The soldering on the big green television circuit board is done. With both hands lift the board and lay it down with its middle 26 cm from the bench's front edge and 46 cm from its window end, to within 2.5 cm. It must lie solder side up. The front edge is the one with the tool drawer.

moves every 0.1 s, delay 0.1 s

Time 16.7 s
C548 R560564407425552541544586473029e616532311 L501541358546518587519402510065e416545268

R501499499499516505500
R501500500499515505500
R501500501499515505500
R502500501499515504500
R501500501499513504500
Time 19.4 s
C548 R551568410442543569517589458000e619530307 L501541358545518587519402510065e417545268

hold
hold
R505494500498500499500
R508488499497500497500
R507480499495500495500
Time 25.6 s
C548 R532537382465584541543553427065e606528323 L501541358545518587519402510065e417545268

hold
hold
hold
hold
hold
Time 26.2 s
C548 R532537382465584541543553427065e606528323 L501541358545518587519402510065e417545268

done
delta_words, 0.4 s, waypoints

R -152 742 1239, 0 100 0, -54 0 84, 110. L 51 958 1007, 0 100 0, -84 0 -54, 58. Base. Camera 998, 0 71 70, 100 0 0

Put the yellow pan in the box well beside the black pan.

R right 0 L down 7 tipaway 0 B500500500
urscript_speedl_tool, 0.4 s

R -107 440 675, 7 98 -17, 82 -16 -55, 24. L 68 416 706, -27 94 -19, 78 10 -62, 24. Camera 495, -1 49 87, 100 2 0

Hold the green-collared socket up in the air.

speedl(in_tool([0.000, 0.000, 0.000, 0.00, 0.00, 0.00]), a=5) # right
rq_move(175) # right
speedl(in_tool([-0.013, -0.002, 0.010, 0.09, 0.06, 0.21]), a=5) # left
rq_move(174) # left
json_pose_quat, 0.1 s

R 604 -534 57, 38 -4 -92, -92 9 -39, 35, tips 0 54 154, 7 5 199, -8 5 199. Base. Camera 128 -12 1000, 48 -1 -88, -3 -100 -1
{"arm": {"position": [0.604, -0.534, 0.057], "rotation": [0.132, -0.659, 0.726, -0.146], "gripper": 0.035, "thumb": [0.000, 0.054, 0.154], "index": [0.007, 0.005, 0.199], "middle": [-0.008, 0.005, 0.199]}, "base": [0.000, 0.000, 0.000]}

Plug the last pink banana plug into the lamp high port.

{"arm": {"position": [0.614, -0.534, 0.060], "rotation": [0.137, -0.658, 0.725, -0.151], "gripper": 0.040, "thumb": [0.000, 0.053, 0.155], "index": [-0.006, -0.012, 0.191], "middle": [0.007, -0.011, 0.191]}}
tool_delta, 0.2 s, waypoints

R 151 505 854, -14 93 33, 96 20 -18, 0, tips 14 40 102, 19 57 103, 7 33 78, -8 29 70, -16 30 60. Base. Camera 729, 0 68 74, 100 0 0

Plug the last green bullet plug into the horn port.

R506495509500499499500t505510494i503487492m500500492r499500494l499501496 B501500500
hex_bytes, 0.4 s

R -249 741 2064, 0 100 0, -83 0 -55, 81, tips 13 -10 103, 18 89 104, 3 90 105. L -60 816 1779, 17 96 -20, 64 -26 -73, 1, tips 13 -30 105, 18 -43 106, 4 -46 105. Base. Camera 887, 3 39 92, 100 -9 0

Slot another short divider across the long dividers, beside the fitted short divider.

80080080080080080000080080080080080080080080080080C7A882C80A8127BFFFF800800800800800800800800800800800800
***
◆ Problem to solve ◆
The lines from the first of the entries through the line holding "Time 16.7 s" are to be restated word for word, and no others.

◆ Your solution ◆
The soldering on the big green television circuit board is done. With both hands lift the board and lay it down with its middle 26 cm from the bench's front edge and 46 cm from its window end, to within 2.5 cm. It must lie solder side up. The front edge is the one with the tool drawer.

moves every 0.1 s, delay 0.1 s

Time 16.7 s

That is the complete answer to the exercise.